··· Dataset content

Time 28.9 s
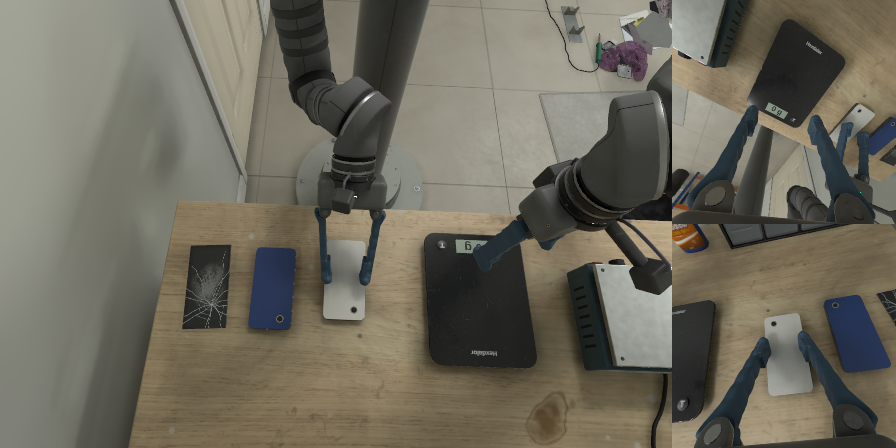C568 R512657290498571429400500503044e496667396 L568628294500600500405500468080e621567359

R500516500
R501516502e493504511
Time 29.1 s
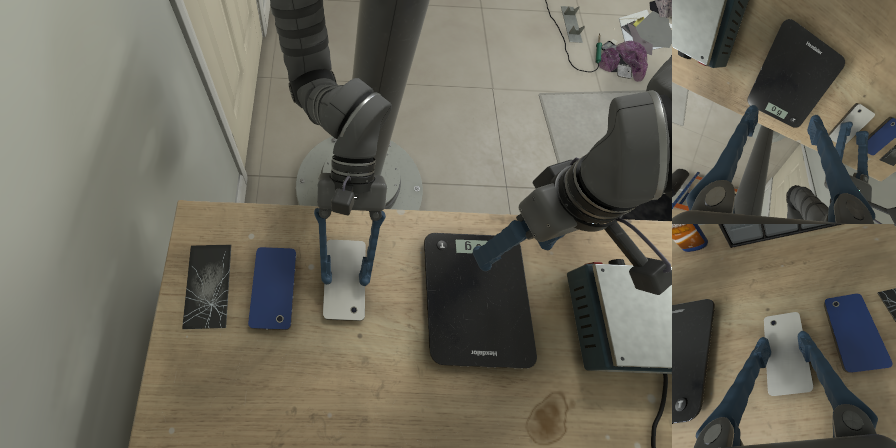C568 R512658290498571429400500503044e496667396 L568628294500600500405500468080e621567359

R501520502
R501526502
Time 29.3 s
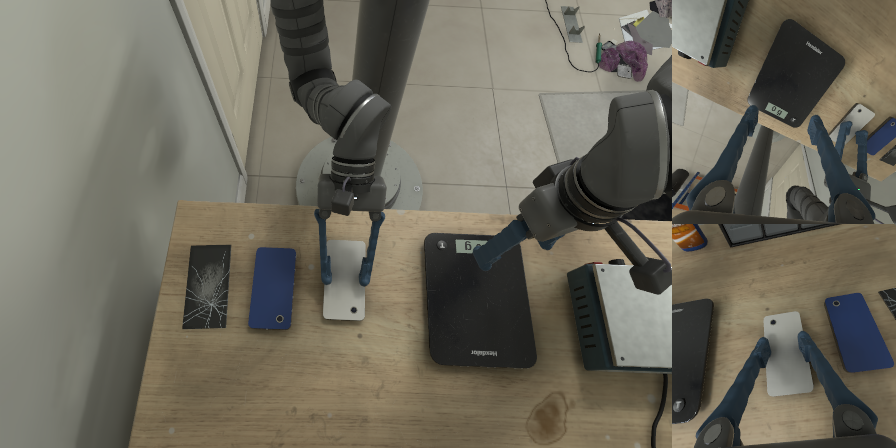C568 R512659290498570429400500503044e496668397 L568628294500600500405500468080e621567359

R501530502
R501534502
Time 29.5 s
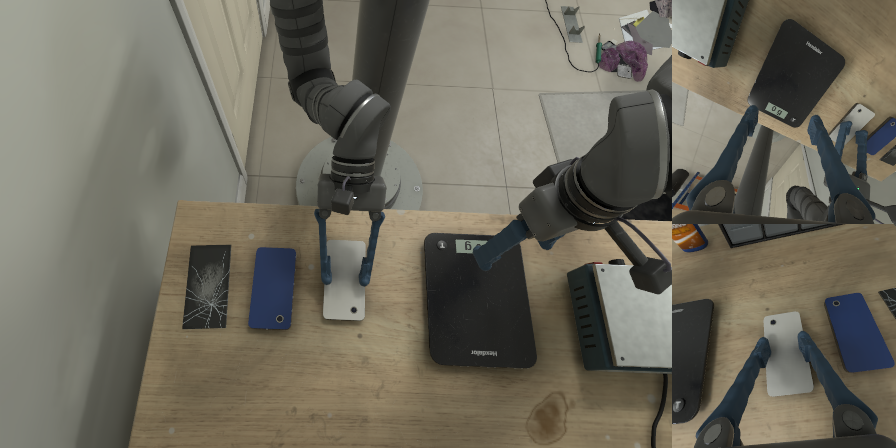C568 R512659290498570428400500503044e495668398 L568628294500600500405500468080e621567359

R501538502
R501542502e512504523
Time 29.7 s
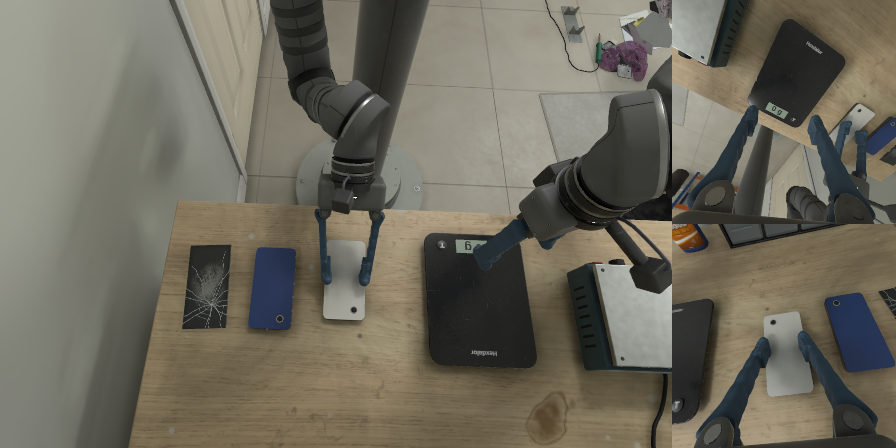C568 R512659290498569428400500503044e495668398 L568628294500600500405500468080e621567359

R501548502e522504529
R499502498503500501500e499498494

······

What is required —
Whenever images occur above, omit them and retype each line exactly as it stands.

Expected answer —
Time 28.9 s
C568 R512657290498571429400500503044e496667396 L568628294500600500405500468080e621567359

R500516500
R501516502e493504511
Time 29.1 s
C568 R512658290498571429400500503044e496667396 L568628294500600500405500468080e621567359

R501520502
R501526502
Time 29.3 s
C568 R512659290498570429400500503044e496668397 L568628294500600500405500468080e621567359

R501530502
R501534502
Time 29.5 s
C568 R512659290498570428400500503044e495668398 L568628294500600500405500468080e621567359

R501538502
R501542502e512504523
Time 29.7 s
C568 R512659290498569428400500503044e495668398 L568628294500600500405500468080e621567359

R501548502e522504529
R499502498503500501500e499498494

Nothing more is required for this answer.